Много лет назад, когда Бонасера откупил контору у собиравшегося выйти на пенсию могильщика, там было крыльцо с десятком ступеней, по которым приходилось вскарабкиваться прежде, чем посетители попадали в зал. Это составляло настоящую проблему. Старики и инвалиды были не в состоянии сами подняться в зал, и прежний могильщик приспособил для них подъемную платформу. Ей же пользовались и для подъема гробов. Америго Бонасера нашел это решение проблемы неприглядным и распорядился изменить весь фасад здания, убрать крыльцо и вместо него построить пологую лестницу.
В задней части здания, отделенной от передней залами погребения и прочной звуконепроницаемой дверью, находилась контора, комната бальзамирования, склад гробов и надежно запертый шкаф, в котором были расставлены химикалии и страшные инструменты его профессии. Бонасера прошел в контору, сел за стол и зажег сигарету — это был один из редчайших случаев, когда он позволял себе здесь курить. Он готовился к встрече с доном Корлеоне.
Им овладело отчаяние. Он прекрасно понимал, о какой услуге идет речь. В последний год семейство Корлеоне ведет войну с остальными семействами из мафии Нью-Йорка, и газеты все время полны ужасных подробностей об убийствах. Убито много людей с обеих враждующих сторон. Теперь, видимо, семейству Корлеоне удалось убить какого-то очень важного врага, и оно хочет избавиться от трупа, а что может быть лучше официального погребения у могильщика, имеющего разрешение на работу?

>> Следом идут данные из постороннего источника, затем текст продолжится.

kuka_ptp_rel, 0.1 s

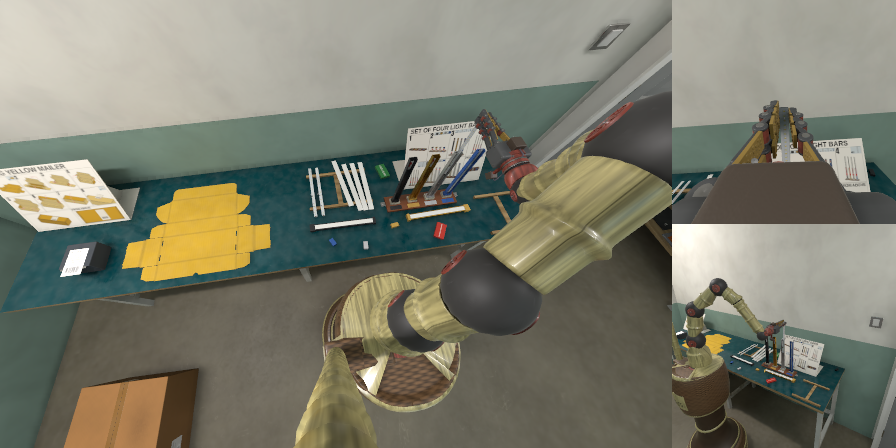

Америго Бонасера не питал никаких иллюзий относительно предстоящей ему работы. Он будет соучастником убийства. Если дело раскроется, ему придется провести немало лет в тюрьме. Позор падет на его дочь и жену, а его имя, имя всеми уважаемого человека, будет растоптано в грязи кровавой войны мафии.
Он позволил себе выкурить еще одну сигарету. Потом его пронзила еще более ужасающая мысль. Когда станет известно, что он помогал семейству Корлеоне, остальные семейства мафии отнесутся к нему, как к врагу. Они убьют его. Теперь он проклинал тот день, когда пошел к крестному отцу и умолял отомстить за его дочь. Он проклинал тот день, когда его жена и жена дона Корлеоне сделались подругами. Он проклинал свою дочь, проклинал Америку, проклинал судьбу. Однако, постепенно к нему вернулся его обычный оптимизм. Все еще может устроиться. Дон Корлеоне умный человек. Все наверняка запланировано и будет держаться в тайне. Остается только беречь нервы.
Послышался шум машины. Натренированный слух подсказал ему, что машина проехала по боковой тропинке и остановилась на заднем дворе. Вошел высокий полный человек — Клеменца, за ним два молодых человека с грубыми лицами. Не говоря ни слова, они обыскали комнаты, потом Клеменца вышел во двор. Молодые люди остались с могильщиком.
Через несколько минут Бонасера различил шум приближающейся по тропинке тяжелой кареты скорой помощи. Снова показался Клеменца, а за ним два человека с носилками. Худшие опасения Америго подтвердились. На носилках лежал завернутый в серое труп, босые желтые ноги которого высовывались наружу.
Клеменца дал санитарам знак войти в комнату бальзамирования. Потом из сумерек двора в освещенную комнату вошел еще один человек. Это был дон Корлеоне.
За время болезни дон потерял в весе, и движения его стали более скупыми. В руке он держал шляпу, и волосы на его большом черепе были редкими и седыми. Со времени, когда Бонасера видел его на свадьбе, дон постарел, сжался, но все еще излучал какую-то непонятную силу. Держа шляпу у груди, он сказал Бонасера:
— Ну, старый друг, ты готов мне оказать эту услугу?